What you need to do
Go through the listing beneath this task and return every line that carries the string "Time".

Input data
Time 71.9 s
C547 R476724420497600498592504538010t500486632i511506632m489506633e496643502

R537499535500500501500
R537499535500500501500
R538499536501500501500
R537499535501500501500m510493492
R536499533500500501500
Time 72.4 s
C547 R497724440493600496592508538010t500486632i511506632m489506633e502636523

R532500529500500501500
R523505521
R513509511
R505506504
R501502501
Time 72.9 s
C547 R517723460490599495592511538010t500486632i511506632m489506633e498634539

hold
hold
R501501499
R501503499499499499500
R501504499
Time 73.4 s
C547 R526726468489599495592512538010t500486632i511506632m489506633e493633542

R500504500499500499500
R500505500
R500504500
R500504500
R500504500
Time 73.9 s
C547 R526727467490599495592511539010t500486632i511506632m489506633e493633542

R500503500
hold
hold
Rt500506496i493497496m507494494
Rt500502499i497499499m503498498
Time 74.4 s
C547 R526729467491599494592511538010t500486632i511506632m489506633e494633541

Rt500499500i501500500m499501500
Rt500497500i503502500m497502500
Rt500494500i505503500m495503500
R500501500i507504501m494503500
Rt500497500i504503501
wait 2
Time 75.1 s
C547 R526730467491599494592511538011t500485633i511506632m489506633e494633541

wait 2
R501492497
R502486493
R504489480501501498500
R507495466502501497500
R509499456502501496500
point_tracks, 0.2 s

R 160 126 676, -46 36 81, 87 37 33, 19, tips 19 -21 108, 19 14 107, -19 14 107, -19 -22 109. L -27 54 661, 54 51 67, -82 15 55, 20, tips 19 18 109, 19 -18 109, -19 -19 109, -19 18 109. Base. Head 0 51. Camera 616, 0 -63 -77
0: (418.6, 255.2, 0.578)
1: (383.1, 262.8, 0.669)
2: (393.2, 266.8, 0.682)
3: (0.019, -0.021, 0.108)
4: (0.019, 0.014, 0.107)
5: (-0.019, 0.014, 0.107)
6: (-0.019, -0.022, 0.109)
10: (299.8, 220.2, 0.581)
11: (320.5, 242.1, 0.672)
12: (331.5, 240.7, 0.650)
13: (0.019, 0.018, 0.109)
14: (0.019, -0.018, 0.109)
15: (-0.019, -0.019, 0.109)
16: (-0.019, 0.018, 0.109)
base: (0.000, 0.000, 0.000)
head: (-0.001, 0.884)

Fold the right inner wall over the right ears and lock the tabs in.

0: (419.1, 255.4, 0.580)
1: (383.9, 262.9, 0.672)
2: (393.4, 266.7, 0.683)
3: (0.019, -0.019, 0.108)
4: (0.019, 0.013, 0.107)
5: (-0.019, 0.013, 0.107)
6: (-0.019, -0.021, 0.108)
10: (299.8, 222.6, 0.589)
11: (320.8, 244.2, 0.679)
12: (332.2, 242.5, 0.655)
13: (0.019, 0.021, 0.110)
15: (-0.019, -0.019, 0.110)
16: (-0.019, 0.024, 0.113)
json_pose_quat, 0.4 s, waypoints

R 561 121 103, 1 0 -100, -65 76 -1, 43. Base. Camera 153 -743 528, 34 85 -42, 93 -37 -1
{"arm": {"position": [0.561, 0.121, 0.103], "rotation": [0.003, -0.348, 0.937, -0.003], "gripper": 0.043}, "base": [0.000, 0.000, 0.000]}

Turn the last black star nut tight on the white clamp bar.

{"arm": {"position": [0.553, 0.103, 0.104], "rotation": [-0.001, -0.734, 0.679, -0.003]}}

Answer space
Time 71.9 s
Time 72.4 s
Time 72.9 s
Time 73.4 s
Time 73.9 s
Time 74.4 s
Time 75.1 s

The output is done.